I. Introduction

Emerging applications of the Industrial Internet of Things (IIoT) systems, e.g., factory automation, smart grid, vehicle networks, robotic surgeries, and tactile Internet, pursue ultrareliability, low-latency, high-data rates, high-information timeliness, etc. [1], [2], [3], [4], [5], [6]. In particular, most mission-critical applications often have stringent requirements on the reliability, latency, and throughput [7]. While the majority of the industries are in the remote areas, the capability of distant ultra-Reliable and Low-Latency Communication (uRLLC) has become one of the key performance metrics of the emerging applications in IIoT. Ensuring the conflicting Quality-of-Service (QoS) requirements in distant uRLLC is crucial and really challenging.
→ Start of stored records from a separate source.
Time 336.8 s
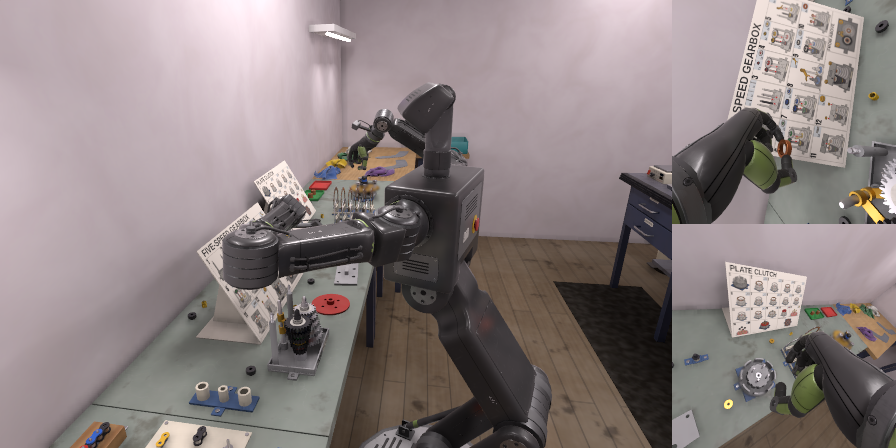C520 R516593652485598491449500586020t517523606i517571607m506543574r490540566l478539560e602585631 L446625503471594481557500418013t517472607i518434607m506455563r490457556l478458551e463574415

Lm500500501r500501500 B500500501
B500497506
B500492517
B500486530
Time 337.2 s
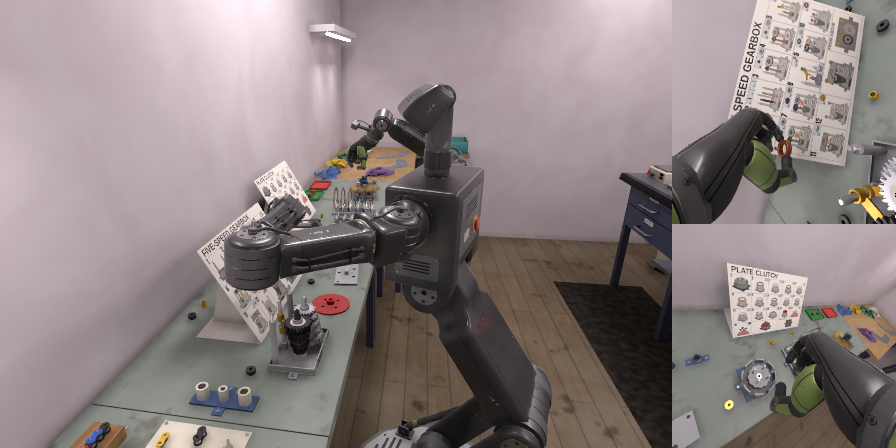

In effect, relaying provides intuitive solution for improving the communication distance. Recent work [8] found that deploying relay in wireless networks helps improving the achievable rate of uRLLC. It is noteworthy that with half-duplex relaying, the resource utilization efficiency is low and an extra transmission delay is introduced. Accordingly, full-duplex relaying is considered to enhance the resource utilization efficiency and to avoid the extra transmission delay [9], [10], [11]. However, transmitting and receiving data at the same time would cause self-interference, which impairs the performance of the relaying and increases the error probability. Moreover, to guarantee the low-latency requirement, a short frame structure is adopted in the 5th generation (5G) new radio (NR), where the coding blocklength is short [8]. The short frame structure should also be employed in the distant uRLLC IIoT systems. Since Shannon capacity is the maximum achievable rate when the coding blocklength goes to infinity, it is no longer applicable in the finite blocklength (FBL) regime [12], [13], [14]. The FBL theory should be taken into account.